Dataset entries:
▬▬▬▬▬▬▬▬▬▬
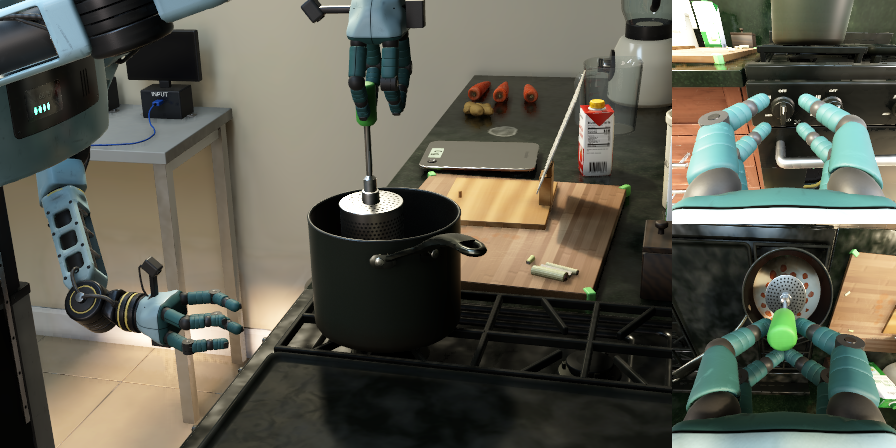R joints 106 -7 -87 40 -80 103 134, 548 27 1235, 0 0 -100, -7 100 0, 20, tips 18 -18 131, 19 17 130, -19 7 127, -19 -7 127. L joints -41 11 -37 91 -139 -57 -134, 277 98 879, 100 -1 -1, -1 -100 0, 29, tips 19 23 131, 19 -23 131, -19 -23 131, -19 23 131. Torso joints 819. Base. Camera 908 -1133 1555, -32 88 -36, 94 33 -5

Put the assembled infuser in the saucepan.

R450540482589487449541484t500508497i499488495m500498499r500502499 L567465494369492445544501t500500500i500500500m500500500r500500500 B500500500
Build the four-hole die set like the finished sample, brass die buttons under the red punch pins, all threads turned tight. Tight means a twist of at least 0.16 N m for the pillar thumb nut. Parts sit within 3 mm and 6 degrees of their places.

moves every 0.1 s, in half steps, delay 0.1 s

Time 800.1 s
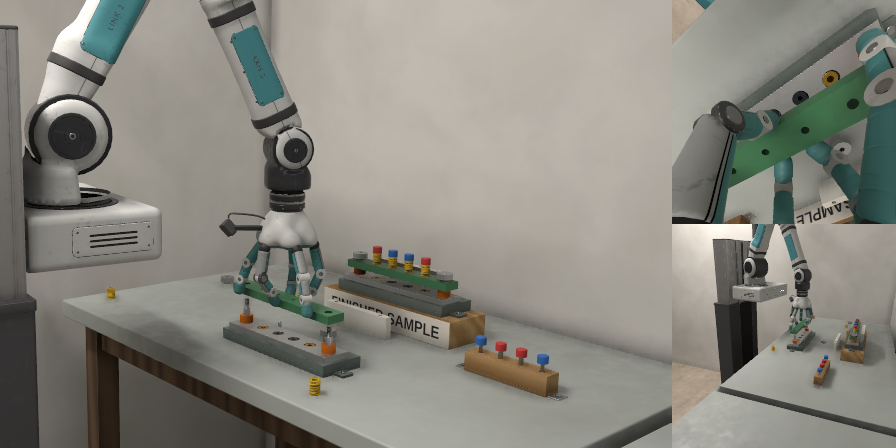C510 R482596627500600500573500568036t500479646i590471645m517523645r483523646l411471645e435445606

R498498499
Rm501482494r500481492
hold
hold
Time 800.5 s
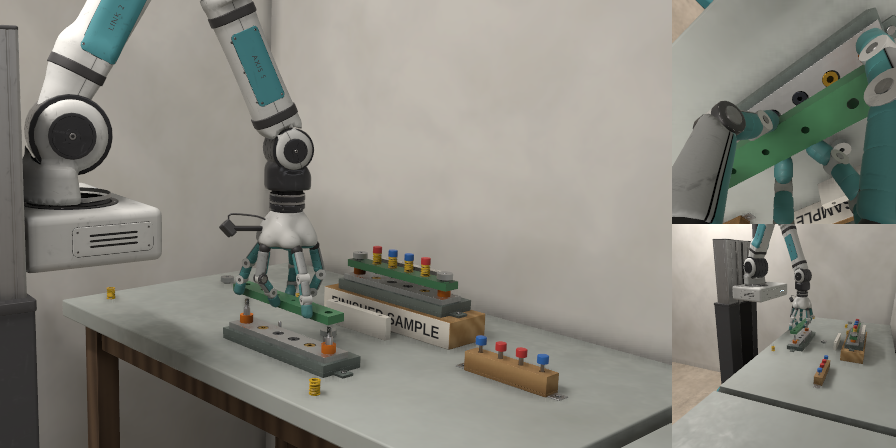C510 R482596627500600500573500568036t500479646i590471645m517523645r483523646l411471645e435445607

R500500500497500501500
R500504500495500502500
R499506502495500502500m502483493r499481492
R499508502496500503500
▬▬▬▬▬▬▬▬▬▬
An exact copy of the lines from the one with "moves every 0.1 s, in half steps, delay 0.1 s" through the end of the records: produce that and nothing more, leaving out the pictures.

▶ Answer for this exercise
moves every 0.1 s, in half steps, delay 0.1 s

Time 800.1 s
C510 R482596627500600500573500568036t500479646i590471645m517523645r483523646l411471645e435445606

R498498499
Rm501482494r500481492
hold
hold
Time 800.5 s
C510 R482596627500600500573500568036t500479646i590471645m517523645r483523646l411471645e435445607

R500500500497500501500
R500504500495500502500
R499506502495500502500m502483493r499481492
R499508502496500503500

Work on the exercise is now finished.